Justice  /  Retrieval

When Police Clamped Down on Southern California’s Japanese-American Bicycling Craze

Because cycling was an important mode of transportation for agricultural workers and a popular competitive sport, police saw it as a way to target immigrants.

An important turning point in cycling enforcement came in 1910, with the passage of a traffic ordinance. In the media coverage leading up to passage of the 20-page local law, public safety and police enforcement against speeding motorists were emphasized. But the ordinance itself placed heavy regulations on common cycling behaviors, including speeding, racing, riding on sidewalks, and cycling at night without a light.

The cycling ordinance also marked a new era of police enforcement and surveillance. Notably, the city equipped its police with motorcycles, “for use in running down traffic violators.” This was a significant early investment, at a time when the largest motorbike manufacturers only produced a few hundred units a year. The ordinance also extended special privileges to officers, such as requiring privately owned vehicles (including bicycles and horse-drawn carts) to surrender the right of way.

Violation of bicycle ordinances, a misdemeanor, carried heavy fees and penalties. For a first offense, cyclists could be fined up to $100 and imprisoned for up to 30 days. Three or more offenses heightened the penalties to as much as $500 and up to six months’ imprisonment. Although there is nothing in writing that explicitly targeted Japanese-Americans, police and the community clashed with great frequency in everyday enforcement.

Original arrest numbers carefully recorded by sociologist Morrison Wong reveal that Japanese-Americans were cited for cycling infractions at rates as high as 22 percent of their share of the population—a stark figure given that they had relatively lower arrest records in the county.

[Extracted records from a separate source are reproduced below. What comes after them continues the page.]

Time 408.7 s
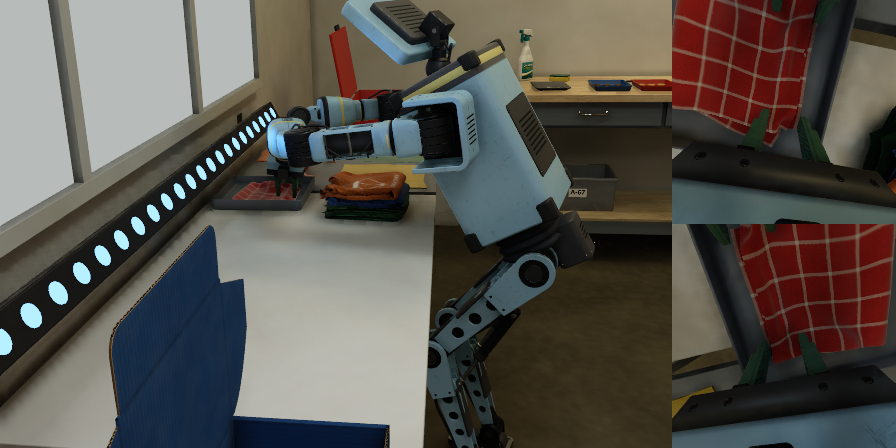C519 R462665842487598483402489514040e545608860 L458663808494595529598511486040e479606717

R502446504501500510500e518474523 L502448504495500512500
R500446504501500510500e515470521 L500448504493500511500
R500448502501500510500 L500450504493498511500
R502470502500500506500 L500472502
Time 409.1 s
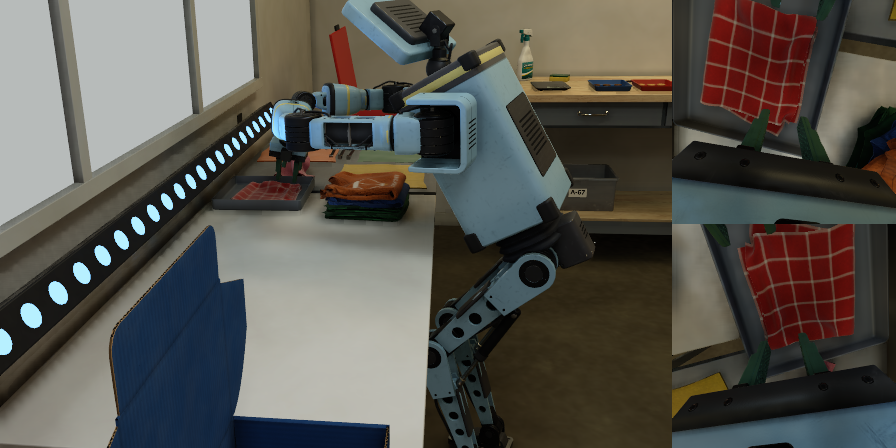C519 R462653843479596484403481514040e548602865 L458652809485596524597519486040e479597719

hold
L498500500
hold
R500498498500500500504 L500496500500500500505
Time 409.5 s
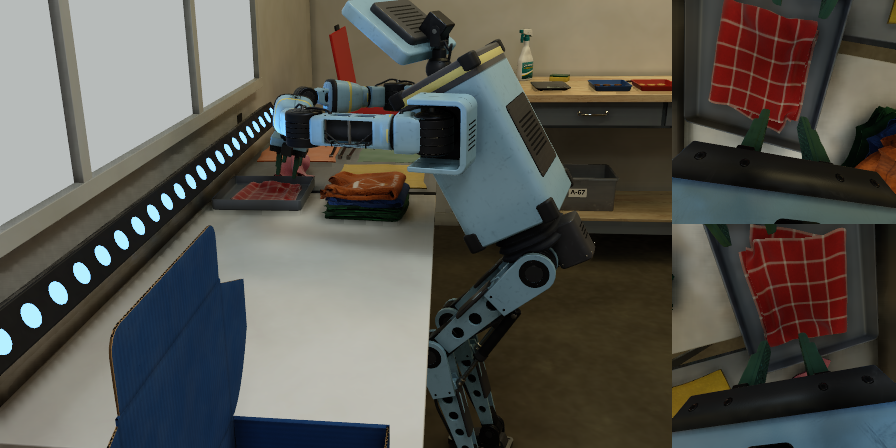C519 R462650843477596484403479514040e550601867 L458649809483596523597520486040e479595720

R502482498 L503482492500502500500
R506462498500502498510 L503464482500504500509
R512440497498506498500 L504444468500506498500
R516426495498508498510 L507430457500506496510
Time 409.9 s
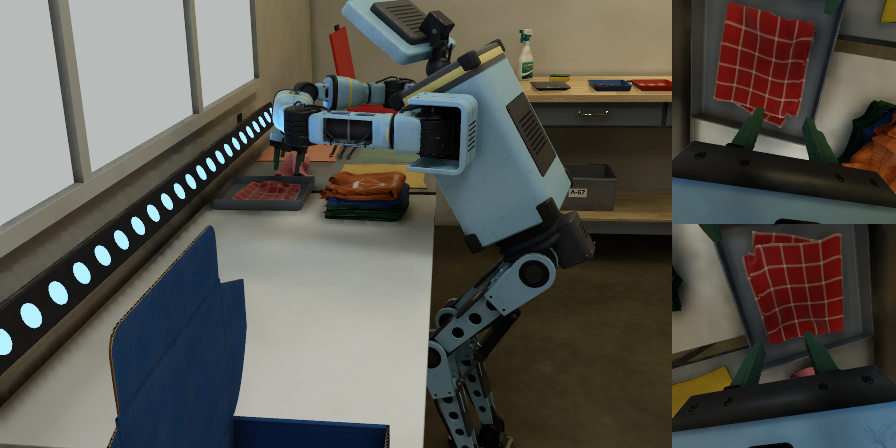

In fact, cycling infractions accounted for 58 percent of all arrests of people with Japanese surnames. When riding bicycles in downtown spaces, where restrictions were starkest, or in multiracial neighborhoods, where a lack of infrastructure created incentives for prohibited practices, Japanese-American men were particularly vulnerable to traffic laws, which required police discretion of subjective acts like speeding.

The cycling ordinances represented just one of many ways Japanese immigrants were policed by forces of the state. Better known examples included the 1907 Gentlemen’s Agreement banning the immigration of Japanese laborers to the United States, and the 1913 California Alien Land Law, which prohibited Asian immigrants from owning land.

Today, more than a century later, many people still wrongly associate cycling with white middle-class hipsters—perhaps because history has buried the cycling stories of immigrants and nonwhites. But if you look hard enough, in places like Riverside, you will find rich stories of bicycling for pleasure, sport, and work—and of riding as an enduring method of resistance for people on the move.